該二重特異性抗原結合分子は、遊離の酸又は塩基、中性又は塩形態の組成物に製剤化することができる。薬学的に許容される塩は、遊離の酸又は塩基の生物活性を実質的に保持する塩である。これらには、酸付加塩、例えばタンパク質性組成物の遊離アミノ基で形成されたもの、又は例えば塩酸若しくはリン酸といった無機酸、又は酢酸、シュウ酸、酒石酸若しくはマンデル酸といった有機酸で形成されたものが含まれる。また、遊離カルボキシル基で形成される塩は、例えばナトリウム、カリウム、アンモニウム、カルシウム若しくは水酸化第二鉄等の無機塩基;又はイソプロピルアミン、トリメチルアミン、ヒスチジン若しくはプロカイン等の有機塩基に由来し得る。薬学的塩は、対応する遊離塩基形態より、水性及び他のプロトン性溶媒に溶け易い。
該薬学的組成物はまた、治療される特定の適応症に必要な、1種より多い活性成分、好ましくは互いに悪影響を及ぼさない相補的な活性を有するものも含有し得る。そのような活性成分は、好適には、意図する目的に有効な量で組み合わせて存在する。一態様では、該薬学的組成物は、二重特異性抗原結合分子及び別の活性な抗がん剤を含む。

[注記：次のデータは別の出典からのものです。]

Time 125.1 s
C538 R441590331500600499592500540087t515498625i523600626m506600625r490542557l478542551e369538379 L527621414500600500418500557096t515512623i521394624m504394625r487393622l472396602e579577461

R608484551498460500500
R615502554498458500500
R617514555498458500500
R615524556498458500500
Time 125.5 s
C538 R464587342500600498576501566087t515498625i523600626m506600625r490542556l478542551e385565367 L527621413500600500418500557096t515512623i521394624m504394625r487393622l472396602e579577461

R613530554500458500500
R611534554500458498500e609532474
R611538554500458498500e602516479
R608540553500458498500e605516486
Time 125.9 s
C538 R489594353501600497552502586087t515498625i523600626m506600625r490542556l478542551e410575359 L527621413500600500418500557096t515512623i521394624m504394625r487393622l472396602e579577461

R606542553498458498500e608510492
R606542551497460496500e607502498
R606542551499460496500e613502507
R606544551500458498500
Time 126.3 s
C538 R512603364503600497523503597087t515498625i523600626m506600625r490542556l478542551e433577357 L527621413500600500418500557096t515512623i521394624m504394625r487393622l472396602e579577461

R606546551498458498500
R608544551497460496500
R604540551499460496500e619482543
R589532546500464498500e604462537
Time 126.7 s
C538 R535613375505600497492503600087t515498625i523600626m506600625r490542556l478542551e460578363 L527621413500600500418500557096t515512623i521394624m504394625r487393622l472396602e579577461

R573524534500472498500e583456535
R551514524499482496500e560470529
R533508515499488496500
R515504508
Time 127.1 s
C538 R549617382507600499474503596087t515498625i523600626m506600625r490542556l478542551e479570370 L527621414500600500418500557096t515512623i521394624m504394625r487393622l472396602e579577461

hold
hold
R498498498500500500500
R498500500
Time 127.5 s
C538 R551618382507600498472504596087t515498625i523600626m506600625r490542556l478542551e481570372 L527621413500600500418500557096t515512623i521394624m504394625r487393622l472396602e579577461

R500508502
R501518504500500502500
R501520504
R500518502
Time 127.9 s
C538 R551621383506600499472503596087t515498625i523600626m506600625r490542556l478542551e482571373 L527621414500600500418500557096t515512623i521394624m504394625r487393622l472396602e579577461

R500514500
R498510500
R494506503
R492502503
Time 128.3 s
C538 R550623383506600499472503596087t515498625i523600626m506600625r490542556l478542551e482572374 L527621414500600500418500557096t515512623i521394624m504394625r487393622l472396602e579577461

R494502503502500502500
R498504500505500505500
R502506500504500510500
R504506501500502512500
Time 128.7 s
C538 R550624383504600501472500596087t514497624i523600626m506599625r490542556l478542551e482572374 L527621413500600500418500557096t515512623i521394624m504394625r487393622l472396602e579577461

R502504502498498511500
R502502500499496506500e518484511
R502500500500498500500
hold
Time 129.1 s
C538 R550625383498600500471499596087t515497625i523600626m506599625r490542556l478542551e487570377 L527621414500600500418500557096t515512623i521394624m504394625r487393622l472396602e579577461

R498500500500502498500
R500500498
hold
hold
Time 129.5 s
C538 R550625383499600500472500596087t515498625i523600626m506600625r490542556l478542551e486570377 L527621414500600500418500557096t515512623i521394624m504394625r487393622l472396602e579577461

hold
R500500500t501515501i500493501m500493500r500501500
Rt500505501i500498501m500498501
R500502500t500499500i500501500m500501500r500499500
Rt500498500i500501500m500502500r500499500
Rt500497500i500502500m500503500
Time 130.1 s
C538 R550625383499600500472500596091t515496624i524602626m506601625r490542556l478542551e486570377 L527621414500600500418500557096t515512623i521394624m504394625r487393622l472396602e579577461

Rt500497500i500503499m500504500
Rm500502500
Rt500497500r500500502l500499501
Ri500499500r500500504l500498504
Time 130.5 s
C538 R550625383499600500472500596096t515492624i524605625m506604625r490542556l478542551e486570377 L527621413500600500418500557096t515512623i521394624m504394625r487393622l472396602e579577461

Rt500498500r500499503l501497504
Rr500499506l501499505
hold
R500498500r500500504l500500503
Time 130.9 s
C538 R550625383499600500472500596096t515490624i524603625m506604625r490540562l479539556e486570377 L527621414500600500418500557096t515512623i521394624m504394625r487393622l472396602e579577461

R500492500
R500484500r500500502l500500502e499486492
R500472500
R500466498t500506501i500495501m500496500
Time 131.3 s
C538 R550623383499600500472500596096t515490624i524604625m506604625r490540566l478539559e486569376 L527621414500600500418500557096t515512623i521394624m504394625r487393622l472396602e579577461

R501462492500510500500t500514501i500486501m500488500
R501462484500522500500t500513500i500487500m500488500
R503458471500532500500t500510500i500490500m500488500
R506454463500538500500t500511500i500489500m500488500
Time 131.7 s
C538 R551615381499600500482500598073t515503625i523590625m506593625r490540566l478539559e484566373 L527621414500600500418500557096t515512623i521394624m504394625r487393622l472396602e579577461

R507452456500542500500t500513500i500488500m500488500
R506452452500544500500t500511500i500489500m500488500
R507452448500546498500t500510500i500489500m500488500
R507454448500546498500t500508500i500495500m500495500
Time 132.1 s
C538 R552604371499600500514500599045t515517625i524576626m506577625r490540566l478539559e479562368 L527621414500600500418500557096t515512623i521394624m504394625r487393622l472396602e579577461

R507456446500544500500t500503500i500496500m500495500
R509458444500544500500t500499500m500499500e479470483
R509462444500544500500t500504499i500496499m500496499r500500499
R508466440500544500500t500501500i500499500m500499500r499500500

in vivo投与に使用される製剤は、一般的に無菌である。滅菌状態は、例えば、滅菌濾過膜を通して濾過することにより、容易に達成される。
治療方法及び組成物
本明細書において提供される二重特異性抗原結合分子のいずれも、治療方法において使用することができる。治療方法において使用される場合、本発明の二重特異性抗原結合分子は、医療実施基準に一致した様式で製剤化、調薬及び投与され得る。この観点において考慮すべき要素には、治療される特定の障害、治療される特定の哺乳動物、個々の患者の臨床状態、障害の原因、薬剤送達部位、投与方法、投与日程、及び医療従事者が知るその他の要素が含まれる。
一態様では、本発明の二重特異性抗原結合分子は、医薬としての使用のために提供される。更なる態様において、二重特異性抗原結合分子は、疾患の治療における使用のため、特にがんの治療における使用のために提供される。特定の実施態様では、本発明の二重特異性抗原結合分子は、治療法における使用のために提供される。一実施態様では、本発明は、本明細書に記載の二重特異性抗原結合分子であって、それを必要とする個体の疾患の治療における使用のための二重特異性抗原結合分子を提供する。特定の実施態様において、本発明は、疾患を有する個体に治療的有効量の該二重特異性抗原結合分子を投与することを含む、該個体の治療法における使用のための二重特異性抗原結合分子を提供する。特定の実施態様では、治療される疾患は、がんである。特定の実施態様では、治療される疾患は増殖性障害、特にがんである。がんの例には、前立腺がん、脳がん、頭頸部がん、膵臓がん、肺がん、乳がん、卵巣がん、子宮がん、子宮頚がん、子宮内膜がん、食道がん、結腸がん、結腸直腸がん、直腸がん、胃がん、前立腺がん、血液がん、皮膚がん、扁平上皮癌、骨がん、及び腎臓がんが含まれる。本発明の二重特異性抗原結合分子を用いて治療することができる他の細胞増殖性障害には、限定されないが、腹部、骨、乳房、消化器系、肝臓、膵臓、腹膜、内分泌腺(副腎、副甲状腺、下垂体、睾丸、卵巣、胸腺、甲状腺)、眼、頭頸部、(中枢及び末梢)神経系、リンパ系、骨盤、皮膚、軟組織、脾臓、胸部、及び泌尿生殖器系に位置する腫瘍が含まれる。前がん性の状態又は病変及びがん転移も含まれる。特定の実施態様では、がんは、腎細胞がん、皮膚がん、肺がん、結腸直腸がん、乳がん、脳がん、頭頸部がんから成る群より選択される。治療を必要とする対象、患者又は個体は、典型的には哺乳動物であり、具体的にはヒトである。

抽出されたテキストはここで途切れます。